Soil preparation, if it is a new field, starts just after the harvesting process which runs from Jan to April. At Carmién Tea we believe in conservation farming and minimum handling of the soil so no plowing takes place in establishing a new field. No animals are allowed on the fields at any stage. Wheat, also called the soil doctor, prepares the field for the seedlings and is sown in this field the first year. The first seedlings are only planted during the second year of a new field’s existence. The wheat stubble is also left as protection.
Planting starts during the last weeks of June. Good rain is essential during this period as the soil needs to be well hydrated for the planting process which starts with holes , about 10-15 cm deep, being made at regular intervals. If the soil is too dry the holes close up before the plants can be inserted!
A special planting machine does 4 rows at a time and are manned with 8 people each who separate the seedlings and teams of two take turns placing them in slots which then on rotation takes them down to the ground where they are inserted in the holes.
Two wheels then close up and secure the little plants in the soil.
Quite mesmerizing to watch!
The little plants take about a month to settle.

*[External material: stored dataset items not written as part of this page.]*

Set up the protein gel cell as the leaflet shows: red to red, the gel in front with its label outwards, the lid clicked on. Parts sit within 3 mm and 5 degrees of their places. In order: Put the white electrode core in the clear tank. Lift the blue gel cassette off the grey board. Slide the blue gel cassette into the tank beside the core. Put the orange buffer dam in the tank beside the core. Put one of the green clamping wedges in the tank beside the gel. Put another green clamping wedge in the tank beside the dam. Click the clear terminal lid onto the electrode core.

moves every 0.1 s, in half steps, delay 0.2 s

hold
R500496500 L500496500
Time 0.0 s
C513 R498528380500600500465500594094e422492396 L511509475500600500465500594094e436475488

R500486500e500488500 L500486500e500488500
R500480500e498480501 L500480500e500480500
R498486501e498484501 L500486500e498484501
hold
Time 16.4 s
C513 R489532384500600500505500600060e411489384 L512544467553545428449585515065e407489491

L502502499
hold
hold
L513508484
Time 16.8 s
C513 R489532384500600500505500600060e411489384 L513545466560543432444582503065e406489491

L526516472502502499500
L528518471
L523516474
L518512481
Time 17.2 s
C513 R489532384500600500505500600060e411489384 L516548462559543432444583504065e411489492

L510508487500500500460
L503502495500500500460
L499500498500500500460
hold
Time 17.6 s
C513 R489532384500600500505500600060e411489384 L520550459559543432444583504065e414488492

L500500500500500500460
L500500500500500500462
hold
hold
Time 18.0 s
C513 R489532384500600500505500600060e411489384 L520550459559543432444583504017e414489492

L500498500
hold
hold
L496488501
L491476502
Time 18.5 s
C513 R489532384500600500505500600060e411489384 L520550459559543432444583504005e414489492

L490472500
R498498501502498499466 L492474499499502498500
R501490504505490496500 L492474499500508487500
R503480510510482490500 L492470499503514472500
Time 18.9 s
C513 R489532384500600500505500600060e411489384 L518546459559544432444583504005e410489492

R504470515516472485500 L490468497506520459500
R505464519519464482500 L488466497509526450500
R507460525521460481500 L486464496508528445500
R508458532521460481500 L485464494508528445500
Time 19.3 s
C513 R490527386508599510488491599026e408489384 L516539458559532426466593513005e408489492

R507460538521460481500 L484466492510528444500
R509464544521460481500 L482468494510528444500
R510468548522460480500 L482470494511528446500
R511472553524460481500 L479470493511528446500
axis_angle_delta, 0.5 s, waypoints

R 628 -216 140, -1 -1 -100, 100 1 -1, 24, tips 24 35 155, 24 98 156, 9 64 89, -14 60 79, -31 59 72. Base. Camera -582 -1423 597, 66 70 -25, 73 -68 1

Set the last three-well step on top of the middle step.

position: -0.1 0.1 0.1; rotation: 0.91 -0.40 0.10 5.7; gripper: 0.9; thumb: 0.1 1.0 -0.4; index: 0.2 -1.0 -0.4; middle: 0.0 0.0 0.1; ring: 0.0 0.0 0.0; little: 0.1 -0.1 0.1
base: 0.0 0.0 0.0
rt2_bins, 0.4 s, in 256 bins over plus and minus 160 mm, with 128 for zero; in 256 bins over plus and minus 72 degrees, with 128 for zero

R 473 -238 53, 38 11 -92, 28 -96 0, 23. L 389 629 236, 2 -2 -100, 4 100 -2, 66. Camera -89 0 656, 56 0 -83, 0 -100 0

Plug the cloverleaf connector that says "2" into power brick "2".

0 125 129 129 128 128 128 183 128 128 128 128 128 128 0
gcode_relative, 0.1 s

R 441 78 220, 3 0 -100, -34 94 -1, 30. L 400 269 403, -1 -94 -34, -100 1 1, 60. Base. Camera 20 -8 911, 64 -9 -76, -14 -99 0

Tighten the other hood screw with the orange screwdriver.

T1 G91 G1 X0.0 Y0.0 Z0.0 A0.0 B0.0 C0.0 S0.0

Although the Rooibos plant is quite hardy, planting has to be completed by end August as the seedlings are too big by September to establish successfully. Now the babysitting starts and keen eyes keep a watch on natural pests that may attack the plants.
In the first year of being planted a Rooibos field is just topped, not harvested. It is only harvested from year two and delivers peak crops for about four years wherafter it needs replacing again ….time for a younger generation to take over!